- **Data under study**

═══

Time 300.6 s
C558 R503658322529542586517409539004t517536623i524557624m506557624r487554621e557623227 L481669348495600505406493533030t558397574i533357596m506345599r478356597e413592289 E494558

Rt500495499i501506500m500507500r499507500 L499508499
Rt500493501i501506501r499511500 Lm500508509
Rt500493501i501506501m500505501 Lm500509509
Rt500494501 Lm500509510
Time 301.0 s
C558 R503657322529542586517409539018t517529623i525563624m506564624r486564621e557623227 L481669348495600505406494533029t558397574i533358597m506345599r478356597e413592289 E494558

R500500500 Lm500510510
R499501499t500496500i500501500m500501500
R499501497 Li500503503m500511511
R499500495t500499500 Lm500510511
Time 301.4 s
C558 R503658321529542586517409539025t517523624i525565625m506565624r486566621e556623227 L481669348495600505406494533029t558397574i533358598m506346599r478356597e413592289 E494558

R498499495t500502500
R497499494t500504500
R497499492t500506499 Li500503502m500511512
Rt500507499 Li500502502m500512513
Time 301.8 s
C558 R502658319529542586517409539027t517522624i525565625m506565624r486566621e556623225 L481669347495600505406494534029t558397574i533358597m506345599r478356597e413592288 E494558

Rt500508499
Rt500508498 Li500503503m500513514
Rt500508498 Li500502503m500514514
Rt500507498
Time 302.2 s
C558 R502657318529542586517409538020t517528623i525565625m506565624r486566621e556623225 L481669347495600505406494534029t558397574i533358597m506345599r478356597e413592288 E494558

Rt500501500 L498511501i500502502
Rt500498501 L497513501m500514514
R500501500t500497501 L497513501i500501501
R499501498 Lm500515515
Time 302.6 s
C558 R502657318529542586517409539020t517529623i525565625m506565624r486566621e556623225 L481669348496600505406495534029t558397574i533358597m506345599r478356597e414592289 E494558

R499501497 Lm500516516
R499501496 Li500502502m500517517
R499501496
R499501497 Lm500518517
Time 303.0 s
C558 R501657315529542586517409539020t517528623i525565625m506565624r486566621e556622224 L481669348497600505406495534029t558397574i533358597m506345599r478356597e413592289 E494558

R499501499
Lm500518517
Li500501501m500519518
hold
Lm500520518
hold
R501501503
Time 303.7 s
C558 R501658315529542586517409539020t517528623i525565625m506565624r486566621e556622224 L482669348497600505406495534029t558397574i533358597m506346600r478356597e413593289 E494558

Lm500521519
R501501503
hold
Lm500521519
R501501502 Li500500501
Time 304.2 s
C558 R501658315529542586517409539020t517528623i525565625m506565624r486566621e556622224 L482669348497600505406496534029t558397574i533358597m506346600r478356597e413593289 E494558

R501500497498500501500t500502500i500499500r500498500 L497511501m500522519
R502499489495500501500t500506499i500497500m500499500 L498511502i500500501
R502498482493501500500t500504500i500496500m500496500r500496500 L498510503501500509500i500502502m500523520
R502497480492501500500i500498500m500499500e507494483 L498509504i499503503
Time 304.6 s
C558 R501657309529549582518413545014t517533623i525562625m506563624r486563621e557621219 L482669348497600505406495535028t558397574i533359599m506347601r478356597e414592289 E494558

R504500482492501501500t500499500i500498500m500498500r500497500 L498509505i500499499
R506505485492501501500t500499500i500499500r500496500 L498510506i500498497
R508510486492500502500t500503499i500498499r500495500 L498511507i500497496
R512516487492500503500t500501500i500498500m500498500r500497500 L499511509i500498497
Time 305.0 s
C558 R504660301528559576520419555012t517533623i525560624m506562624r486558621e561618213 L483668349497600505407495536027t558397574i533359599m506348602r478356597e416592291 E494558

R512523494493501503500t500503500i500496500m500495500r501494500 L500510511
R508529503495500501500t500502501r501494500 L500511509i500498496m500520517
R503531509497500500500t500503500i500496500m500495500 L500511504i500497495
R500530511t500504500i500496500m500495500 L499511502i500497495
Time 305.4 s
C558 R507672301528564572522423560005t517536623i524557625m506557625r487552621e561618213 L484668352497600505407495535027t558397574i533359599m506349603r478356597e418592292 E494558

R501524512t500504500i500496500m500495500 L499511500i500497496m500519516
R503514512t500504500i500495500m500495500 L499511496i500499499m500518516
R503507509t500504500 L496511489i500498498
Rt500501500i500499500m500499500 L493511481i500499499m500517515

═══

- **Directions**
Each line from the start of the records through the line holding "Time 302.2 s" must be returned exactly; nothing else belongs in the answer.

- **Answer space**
Time 300.6 s
C558 R503658322529542586517409539004t517536623i524557624m506557624r487554621e557623227 L481669348495600505406493533030t558397574i533357596m506345599r478356597e413592289 E494558

Rt500495499i501506500m500507500r499507500 L499508499
Rt500493501i501506501r499511500 Lm500508509
Rt500493501i501506501m500505501 Lm500509509
Rt500494501 Lm500509510
Time 301.0 s
C558 R503657322529542586517409539018t517529623i525563624m506564624r486564621e557623227 L481669348495600505406494533029t558397574i533358597m506345599r478356597e413592289 E494558

R500500500 Lm500510510
R499501499t500496500i500501500m500501500
R499501497 Li500503503m500511511
R499500495t500499500 Lm500510511
Time 301.4 s
C558 R503658321529542586517409539025t517523624i525565625m506565624r486566621e556623227 L481669348495600505406494533029t558397574i533358598m506346599r478356597e413592289 E494558

R498499495t500502500
R497499494t500504500
R497499492t500506499 Li500503502m500511512
Rt500507499 Li500502502m500512513
Time 301.8 s
C558 R502658319529542586517409539027t517522624i525565625m506565624r486566621e556623225 L481669347495600505406494534029t558397574i533358597m506345599r478356597e413592288 E494558

Rt500508499
Rt500508498 Li500503503m500513514
Rt500508498 Li500502503m500514514
Rt500507498
Time 302.2 s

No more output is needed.